General characteristics
- Class & type: Marine Protector-class patrol boat
- Displacement: 91 long tons (92 t)
- Length: 87 ft 0 in (26.5 m)
- Beam: 19 ft 5 in (5.9 m)
- Draft: 5 ft 7 in (1.7 m)
- Propulsion: 2 × 1,500 hp (1,119 kW) MTU twin-turbocharged, eight-cylinder diesels
- Speed: 25 knots (46 km/h; 29 mph)+
- Range: 900 nmi (1,700 km)
- Endurance: 3 days
- Complement: 12
- Sensors & processing systems: 1 × AN/SPS-73 surface search radar
- Armament: 2 × .50 caliber M2 Browning machine guns

= USCGC Dorado =

United States Coast Guard Marine Protector-class patrol boat

USCGC Dorado (WPB-87306) was the sixth cutter of the s.
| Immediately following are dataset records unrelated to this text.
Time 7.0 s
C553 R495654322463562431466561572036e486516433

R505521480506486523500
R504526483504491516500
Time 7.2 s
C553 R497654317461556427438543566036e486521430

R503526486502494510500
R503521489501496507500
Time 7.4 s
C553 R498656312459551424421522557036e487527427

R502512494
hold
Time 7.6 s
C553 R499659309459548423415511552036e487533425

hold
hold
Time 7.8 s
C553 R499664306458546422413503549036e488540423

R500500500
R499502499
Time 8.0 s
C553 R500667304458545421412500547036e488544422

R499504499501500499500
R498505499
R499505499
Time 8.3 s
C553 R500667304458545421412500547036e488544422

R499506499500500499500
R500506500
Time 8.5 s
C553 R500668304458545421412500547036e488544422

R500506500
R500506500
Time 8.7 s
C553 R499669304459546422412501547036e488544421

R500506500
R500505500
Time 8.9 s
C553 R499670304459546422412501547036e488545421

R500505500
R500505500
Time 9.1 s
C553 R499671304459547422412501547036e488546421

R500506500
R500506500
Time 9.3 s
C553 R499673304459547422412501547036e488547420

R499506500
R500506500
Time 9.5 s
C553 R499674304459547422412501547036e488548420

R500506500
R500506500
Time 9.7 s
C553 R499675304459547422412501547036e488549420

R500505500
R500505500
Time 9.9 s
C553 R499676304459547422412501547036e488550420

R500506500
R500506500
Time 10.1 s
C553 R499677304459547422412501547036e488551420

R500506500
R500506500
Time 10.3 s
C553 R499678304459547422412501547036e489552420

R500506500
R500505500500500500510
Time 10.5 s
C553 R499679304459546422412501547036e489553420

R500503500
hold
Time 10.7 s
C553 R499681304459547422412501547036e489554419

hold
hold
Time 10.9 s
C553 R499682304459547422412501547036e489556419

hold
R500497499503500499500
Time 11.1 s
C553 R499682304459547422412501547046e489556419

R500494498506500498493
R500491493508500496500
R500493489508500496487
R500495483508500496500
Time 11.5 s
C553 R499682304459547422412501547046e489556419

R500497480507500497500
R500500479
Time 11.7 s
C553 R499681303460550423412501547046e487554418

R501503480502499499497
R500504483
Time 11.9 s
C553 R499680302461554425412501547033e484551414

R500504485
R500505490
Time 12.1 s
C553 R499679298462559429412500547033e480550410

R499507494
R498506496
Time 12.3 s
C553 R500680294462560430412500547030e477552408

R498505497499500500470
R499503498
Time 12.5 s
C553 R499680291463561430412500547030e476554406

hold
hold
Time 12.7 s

Dorado was built at Bollinger Shipyards in Lockport, Louisiana and commissioned in April 1999 and decommissioned on 10 March 2021. Dorado's home port was in Crescent City, California and served under Coast Guard Group Humboldt Bay in the Eleventh Coast Guard District.

After decommissioning, Dorado was transferred to the Department of Defense's Foreign Military Sales Program, and was transferred to the Lebanese Navy in 2023.